Lunedi 1 giugno l’Associazione Ingegneri ed Architetti di Somma Vesuviana – AIASV ha promosso una video conferenza con l’Amministrazione Comunale, riguardo al tema della ripresa, in questo periodo che vede l’allentamento delle misure di contenimento dalla pandemia generata dal coronavirus: Covid 19.
All’incontro, l’Amministrazione comunale era rappresentata dal Sindaco, Salvatore Di Sarno, dal Presidente del Consiglio comunale, Giuseppe Sommese e dai tre assessori al ramo tecnico: arch. Elena Di Marzo, arch. Salvatore Esposito e arch. Stefano Prisco.
I lavori sono stati moderati dal Presidente dell’Associazione arch. Pasquale Piccolo, che ha innanzitutto ringraziato l’amministrazione per la partecipazione e l’attenzione rivolta.
Dopo i saluti ed i ringraziamenti, il Presidente, in modo semplice ha evidenziato le problematiche del settore, questioni già preesistenti, ma che hanno subìto un peggioramento a seguito del periodo di Pandemia. Sono state formulate proposte operative concrete, che possono, nel breve termine, alleviare la condizione di sofferenza della categoria e dare una soluzione ad alcuni dei problemi del paese.
Ecco alcuni stralci della videoconferenza:“Sono passati circa 100 giorni ed il tempo è come se fosse stato sospeso! Tuttavia, è il momento di riprendere, e sottoponiamo pertanto all’Amministrazione alcune azioni che può mettere in campo per dare una mano ai professionisti locali, ad iniziare dal risolvere il problema del Condono edilizio. Alla fine del 2019, anche su pressione delle Organizzazioni di categoria e delle Amministrazioni Locali dei Comuni della Zona Rossa, Il Consiglio Regionale ha emendato la legge Regionale n. 21/03 emanata nel 2003 per disciplinare interventi di mitigazione del Rischio Vulcanico; Ricordiamo che il principale intervento della legge fu quello di inibire del tutto la edificazione a destinazione residenziale nei Comuni ricompresi nella “zona rossa” individuata intorno al cono del Vesuvio. Successivamente tale “inibizione” , anche per la poco chiarezza del testo della Legge n. 21 /03 , fu da molti interpretata ed estesa anche alla impossibilità di rilasciare i Permessi a Costruire in sanatoria, che i Comuni devono rilasciare conseguenti alla definizione delle pratiche di Condono Edilizio ai cittadini. Il periodo Covid ha spezzato, dunque , il riavvio di questo iter che faticosamente si protrae da oltre 30 anni. L’Associazione Propone la ricostituzione delle Commissioni di tecnici, come del resto previsto dalla normativa vigente in materia, preposte all’espletamento definitivo delle pratiche.

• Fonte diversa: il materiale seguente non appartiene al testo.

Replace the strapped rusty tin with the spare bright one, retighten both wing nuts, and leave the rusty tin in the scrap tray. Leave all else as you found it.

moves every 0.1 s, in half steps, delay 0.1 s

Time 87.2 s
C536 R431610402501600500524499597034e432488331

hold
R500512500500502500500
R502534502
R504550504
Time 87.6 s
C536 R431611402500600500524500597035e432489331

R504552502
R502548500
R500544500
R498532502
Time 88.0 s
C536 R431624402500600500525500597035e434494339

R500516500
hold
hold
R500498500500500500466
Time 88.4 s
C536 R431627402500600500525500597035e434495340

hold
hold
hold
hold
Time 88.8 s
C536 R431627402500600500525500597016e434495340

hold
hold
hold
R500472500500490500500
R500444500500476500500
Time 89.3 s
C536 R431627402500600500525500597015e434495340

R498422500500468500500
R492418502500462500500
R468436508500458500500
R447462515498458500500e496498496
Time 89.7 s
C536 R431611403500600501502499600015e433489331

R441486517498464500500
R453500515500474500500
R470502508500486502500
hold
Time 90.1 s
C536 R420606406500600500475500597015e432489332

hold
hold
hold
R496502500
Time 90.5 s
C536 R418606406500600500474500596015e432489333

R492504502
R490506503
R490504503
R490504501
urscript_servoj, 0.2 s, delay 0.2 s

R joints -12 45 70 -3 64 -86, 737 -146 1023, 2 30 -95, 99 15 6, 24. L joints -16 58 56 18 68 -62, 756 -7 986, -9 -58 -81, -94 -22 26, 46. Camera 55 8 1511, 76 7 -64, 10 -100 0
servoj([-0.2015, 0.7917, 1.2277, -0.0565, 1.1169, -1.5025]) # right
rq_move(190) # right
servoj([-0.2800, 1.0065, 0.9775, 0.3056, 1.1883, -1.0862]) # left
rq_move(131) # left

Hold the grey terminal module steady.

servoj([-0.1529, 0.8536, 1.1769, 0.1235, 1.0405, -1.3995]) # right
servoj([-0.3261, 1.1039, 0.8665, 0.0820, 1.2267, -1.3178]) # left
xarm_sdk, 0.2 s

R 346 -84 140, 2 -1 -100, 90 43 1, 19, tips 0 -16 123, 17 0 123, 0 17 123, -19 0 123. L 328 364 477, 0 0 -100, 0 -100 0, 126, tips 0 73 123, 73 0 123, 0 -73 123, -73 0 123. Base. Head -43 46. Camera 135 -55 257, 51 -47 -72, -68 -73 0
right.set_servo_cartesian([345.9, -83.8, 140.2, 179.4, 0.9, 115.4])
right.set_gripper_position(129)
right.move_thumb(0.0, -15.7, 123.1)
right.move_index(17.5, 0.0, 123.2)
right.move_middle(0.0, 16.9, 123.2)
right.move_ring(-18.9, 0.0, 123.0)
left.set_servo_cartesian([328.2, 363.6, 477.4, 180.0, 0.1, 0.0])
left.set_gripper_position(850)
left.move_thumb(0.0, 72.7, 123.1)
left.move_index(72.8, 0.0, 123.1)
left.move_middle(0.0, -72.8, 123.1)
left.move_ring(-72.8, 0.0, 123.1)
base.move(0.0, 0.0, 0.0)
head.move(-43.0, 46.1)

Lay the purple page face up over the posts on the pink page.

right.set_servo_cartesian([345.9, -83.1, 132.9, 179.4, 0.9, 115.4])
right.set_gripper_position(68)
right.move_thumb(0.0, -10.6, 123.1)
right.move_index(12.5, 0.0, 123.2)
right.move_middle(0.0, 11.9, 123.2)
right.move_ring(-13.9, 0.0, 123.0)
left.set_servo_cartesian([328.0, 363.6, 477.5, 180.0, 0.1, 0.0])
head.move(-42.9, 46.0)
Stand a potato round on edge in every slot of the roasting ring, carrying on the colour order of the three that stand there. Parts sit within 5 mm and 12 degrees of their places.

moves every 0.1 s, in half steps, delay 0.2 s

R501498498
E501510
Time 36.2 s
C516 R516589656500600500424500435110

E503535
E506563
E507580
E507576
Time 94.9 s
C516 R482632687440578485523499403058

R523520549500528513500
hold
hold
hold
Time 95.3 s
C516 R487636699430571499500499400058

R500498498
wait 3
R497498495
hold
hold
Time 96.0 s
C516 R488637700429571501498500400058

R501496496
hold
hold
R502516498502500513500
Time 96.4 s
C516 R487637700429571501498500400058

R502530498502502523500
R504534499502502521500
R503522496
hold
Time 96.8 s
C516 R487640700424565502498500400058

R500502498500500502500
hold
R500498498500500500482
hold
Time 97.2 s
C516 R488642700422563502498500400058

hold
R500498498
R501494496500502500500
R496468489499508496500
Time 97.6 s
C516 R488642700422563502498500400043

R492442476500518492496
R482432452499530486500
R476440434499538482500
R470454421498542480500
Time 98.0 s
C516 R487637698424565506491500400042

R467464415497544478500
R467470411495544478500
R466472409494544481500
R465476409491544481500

Privilegiando nel Bando il reclutamento di Tecnici (architetti, ingeneri, geometri, …) che abbiano una conoscenza ed un legame con il territorio.”
La risoluzione del problema del Condono Edilizio, infatti, oltre a consentire il completamento di molti fabbricati ancora incompleti, (ricordiamo che sono oltre 5000 le pratiche da evadere, equivalenti a circa un terzo dei fabbricati insistenti sul nostro territorio), consentirebbe anche di superare eventuali equivoci su alcune categorie di lavori ritenuti di manutenzione straordinaria, ma che non alterino sagoma superfici e volumi dei fabbricati e che sarebbero consentiti anche su fabbricati oggetto di Condono Edilizio. Il finche quello di poter accedere ai benefici del 110% previsti ultimamente per aiutare la ripresa economica nel “Decreto per il Rilancio” fatto dal Governo centrale, in modo da attivare un circuito virtuoso di riqualificazione del patrimonio edilizio del territorio, con miglioramenti notevoli dal punto di vista estetico, paesaggistico, strutturale ed energetico, oltre alla creazione di occasioni di lavoro per tutti i ruoli tecnici e per le imprese del settore.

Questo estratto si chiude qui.